At the New York Times, Professor Robert Gordon weighs in on the president’s ability — or lack thereof — to stimulate economic growth. Professor Gordon explains that many voters expect Clinton and Trump to offer economic solutions to low growth rates, but although “bold presidential policies” can address some economic problems, “there are limits, and other problems may lie beyond the realm of feasible solutions.” As the unemployment rate draws “close to its minimum feasible,” for example, “further economic growth will be limited by a shortage of skilled workers.” As a result, any economic growth will likely depend on an increase in labor productivity — but labor productivity has also decreased, due in large part to technological advances. That said, Professor Gordon does note that policy changes like raising taxes on the “superrich” and abolishing tax loopholes and deductions that primarily benefit higher-income taxpayers would help address rising inequality and waning tax revenue. He also suggests following nations like Canada, Australia, and the Nordic countries, where “insecurity is less acute because government institutions are more robust.”
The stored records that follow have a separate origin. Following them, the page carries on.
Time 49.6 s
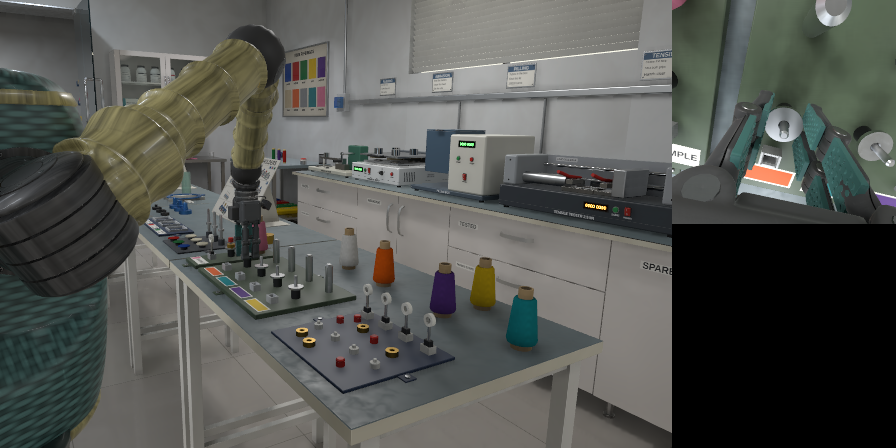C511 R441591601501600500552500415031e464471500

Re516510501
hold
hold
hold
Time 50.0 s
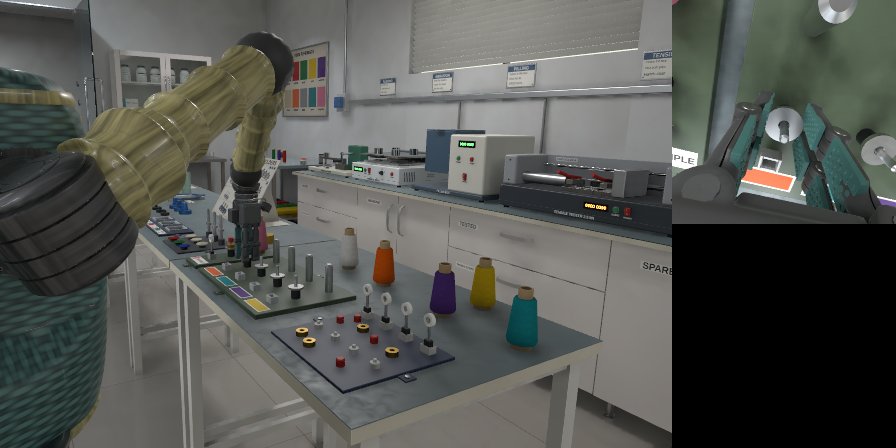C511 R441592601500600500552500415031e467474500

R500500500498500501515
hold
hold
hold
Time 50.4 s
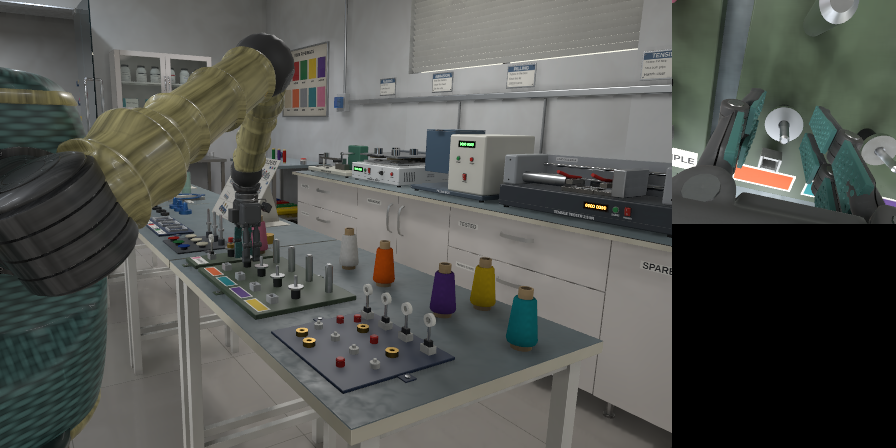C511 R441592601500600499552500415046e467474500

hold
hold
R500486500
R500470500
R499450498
According to the Wall Street Journal, car makers are investing billions in Spain’s auto industry. The reason? Production costs are low. In 2012, the conservative Popular Party came to power and enacted new laws that “made it easier for employers to lay off longtime employees and weakened collective bargaining agreements.” However, that may change: the country is currently experiencing “political deadlock” that could prevent the Popular Party from forming a government. Meanwhile, the two biggest opposition forces, the Socialists and a left-wing alliance called Unidos Podemos, have campaigned on overturning the 2012 labor laws.
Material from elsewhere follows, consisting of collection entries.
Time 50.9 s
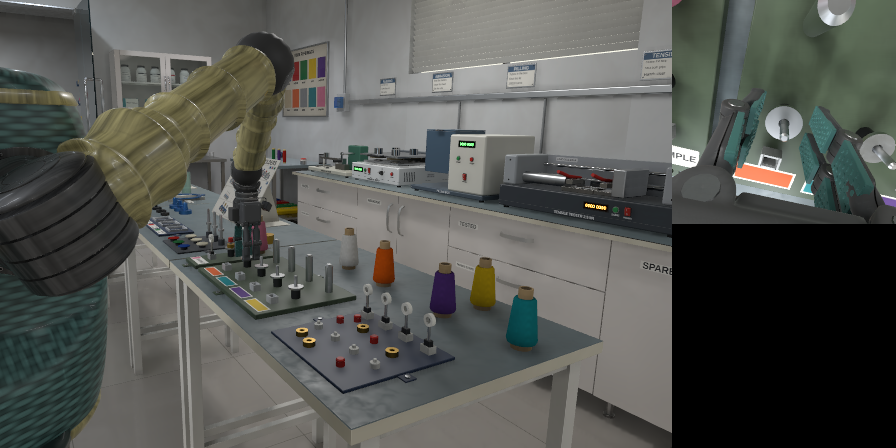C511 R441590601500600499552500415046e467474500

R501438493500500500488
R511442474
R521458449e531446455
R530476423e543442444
As the labor market arguably improves, less educated workers are facing better prospects. USA Today reports that employers are increasingly hiring workers without a four-year degree, and after being “pleased with the results,” have modified how they evaluate applicants. The numbers seem to support that claim: in July, the unemployment rate for high school dropouts fell from 7.5% to 6.3% (it was 8.2% a year ago). The rate for workers with a Bachelor’s degree or higher, however, has remained steady at 2.5%.